Os dois têm absorção alta, mas o quelato — sobretudo na forma bisglicinato — costuma apresentar taxa levemente superior e melhor tolerância digestiva. Ainda assim, a diferença prática é pequena e a escolha deve considerar o objetivo (energia x sono/calma).
Posso tomar magnésio dimalato e quelato juntos no mesmo dia?
Sim. É uma prática comum: dimalato pela manhã, para suporte energético, e bisglicinato à noite, para relaxamento e sono. Basta somar as doses e garantir que o total de magnésio elementar não ultrapasse a recomendação diária sem orientação profissional.

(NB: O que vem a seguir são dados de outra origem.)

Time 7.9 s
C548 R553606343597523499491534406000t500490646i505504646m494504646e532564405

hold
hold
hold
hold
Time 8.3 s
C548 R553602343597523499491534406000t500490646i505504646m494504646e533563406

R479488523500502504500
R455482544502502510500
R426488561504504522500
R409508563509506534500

Qual forma de magnésio é melhor para dormir?
O bisglicinato (quelato) geralmente é a melhor opção para o sono, por combinar magnésio e glicina, ambos com efeito calmante sobre o sistema nervoso central.
Qual forma de magnésio é melhor para fadiga e dor muscular?
O dimalato tende a ser mais indicado, pois o ácido málico participa da produção de ATP e da recuperação muscular, ajudando em quadros de cansaço persistente, fibromialgia e dor pós-treino.
Magnésio quelato e magnésio bisglicinato são a mesma coisa?
Nem sempre. “Quelato” é uma categoria ampla que inclui várias apresentações (bisglicinato, taurato, treonato, entre outras). O bisglicinato é o tipo de quelato mais comum e o mais associado ao termo “magnésio quelato” nos rótulos, mas não é o único.
Quanto tempo leva para sentir os efeitos da suplementação de magnésio?
Efeitos sobre sono e relaxamento podem aparecer já nos primeiros dias. Melhora de cãibras, energia e recuperação muscular costuma ser percebida entre 2 e 4 semanas de uso contínuo, dependendo do grau de deficiência inicial e da qualidade da dieta.
O magnésio dimalato pode ser tomado em jejum?
Sim, o dimalato costuma ser bem tolerado em jejum e há quem prefira ingeri-lo pela manhã para aproveitar o efeito energético. Se surgir desconforto gástrico, basta consumi-lo junto a uma refeição leve. Em qualquer caso, o ideal é seguir a orientação de um profissional de saúde para ajustar dose e horário ao seu perfil.